I nodded. “It’s nothing you could call evidence. Pure subjective judgment. I sat up reading that book Wednesday night. I held it in my hands, I turned the pages. Last night I had my hands on it again and it wasn’t the same book. It was inscribed to H. Rider Haggard, same as the copy I stole from Arkwright, but there was something different about it. I once knew a man with a yard full of laying hens. He swore he could tell those birds apart. Well, I can tell books apart. Maybe one had some pages dog-eared or a differently shaped water stain-God knows what. They were different books. And, once I realized that, I had a chance to make sense of the whole business.”

“How?”

“Let’s say, just hypothetically, that someone turned up a carton of four or five dozen books in the storage room of a shuttered printshop in Tunbridge Wells.” I glanced at Whelkin. “Does that sound like a reasonable estimate?”

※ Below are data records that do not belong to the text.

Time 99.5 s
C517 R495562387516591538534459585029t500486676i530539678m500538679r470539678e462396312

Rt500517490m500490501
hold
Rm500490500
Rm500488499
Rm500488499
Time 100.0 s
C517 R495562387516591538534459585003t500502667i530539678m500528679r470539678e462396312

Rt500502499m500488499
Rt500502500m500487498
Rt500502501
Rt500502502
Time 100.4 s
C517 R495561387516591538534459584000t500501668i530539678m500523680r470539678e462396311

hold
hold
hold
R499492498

“It’s your hypothesis, my boy.”

“Call it fifty copies. The entire edition, or all that remains of it, outside of the legendary long-lost copy the author was supposed to have presented to H. Rider Haggard. Now what would those books bring on the market? A few hundred dollars apiece. They’d be legitimate rarities, and Kipling’s becoming something of a hot ticket again, but this particular work is not only a minor effort but distinctly inferior in the bargain. It has curiosity value rather than literary value. The books would still be worth hauling home from the printshop, but suppose they could be hawked one at a time as unique specimens? Suppose each one were furnished with a forged inscription in a fair approximation of Kipling’s handwriting? It’s hard to produce a new book and make it look old, but it’s not too tricky to scribble a new inscription in an old book. I’m sure there are ways to treat ink so that it looks fifty years old, with that iridescence some old inscriptions have.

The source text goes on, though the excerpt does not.